A ce moment là, Madeline entra dans ma chambre sans frapper, comme à son habitude. Elle venait sûrement me demander mon avis sur son maquillage.
Mais elle était coupée dans son élan par la surprise.
"Toi, t'as acheté une robe ? fit-elle. C'est pour maman ?
- Non, pour l'anniversaire d'Arnaud, demain.
- Elle est jolie."
Ma soeur s'approcha de moi.
"Pourquoi tu te tiens comme un piquet ?
- Je me tiens pas comme un piquet, me défendis-je."
D'une main de fer, elle me fit bomber la poitrine et me resserra les bretelles.
Le fait que ma soeur de seize ans m'apprenne à me tenir m'offensa un peu. Mais elle avait raison, sur le fond. Je ressemblais à quelque chose. J'esquissais un sourire vers le miroir. J'avais l'impression de me trouver belle, pour une fois.
"Je me disais aussi que c'était bizarre. Une robe. Pour des galettes. T'en mets jamais.
- Je croyais que ça m'allait pas.
- Bin, si. J'ai hâte que Mathilde te voit avec."
Et je n'avais pas pensé à ça. Mais j'avais hâte, à présent, d'être demain.

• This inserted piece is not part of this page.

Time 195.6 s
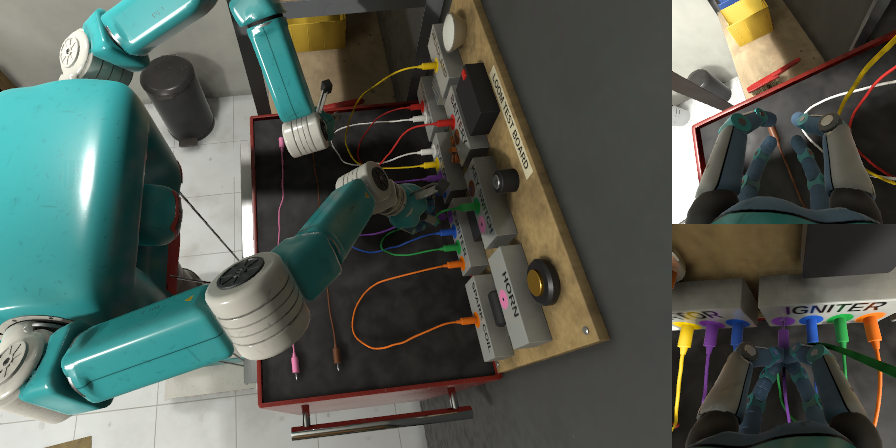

Mais pour l'instant, il fallait que j'affronte ma mère. Et c'était dur de voir ma soeur enthousiaste à l'idée de la revoir, alors que j'avais un noeud au ventre. Je savais que tout pouvait dégénérer. J'avais peur qu'elle critique mes cheveux, mes nouvelles chaussures. De ses petites remarques en coin. Qu'elle méprise de nouveau Georgia.

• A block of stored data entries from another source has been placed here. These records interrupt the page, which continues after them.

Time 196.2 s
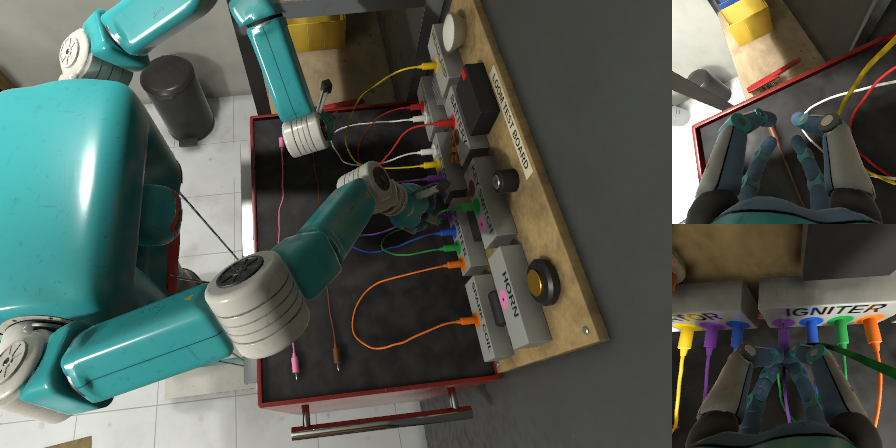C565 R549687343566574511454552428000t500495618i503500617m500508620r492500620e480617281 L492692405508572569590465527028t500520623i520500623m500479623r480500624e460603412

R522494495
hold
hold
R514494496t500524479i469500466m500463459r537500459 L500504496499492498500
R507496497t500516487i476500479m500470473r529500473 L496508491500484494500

Je remis mon jean et mon tee-shirt. Je n'aimais pas ce que le reflet renvoyait. Je n'aimais pas ce que je montrais.
Et pourtant, je préférais cette image d'une fille fade et inintéressante plutôt que d'essuyer une remarque de ma mère.
La rupture serait longue. J'avais entamé la procédure de divorce en pensait avoir fait ma part et qu'à présent tout irait mieux. Mais je n'avais pas vu tout le chemin à parcourir pour être heureuse. Je pensais qu'un pas suffirait mais il m'en restait mille à faire.
Cette pensée m'épuisa et je commençais à penser que je ne serais jamais ni heureuse ni ce que je voulais être. Pour quelque chose qui n'en valait, après coup, peut-être pas la peine.
Je passais, sans surprise, un repas très moyen. Avec ma mère, les choses ne changeaient jamais.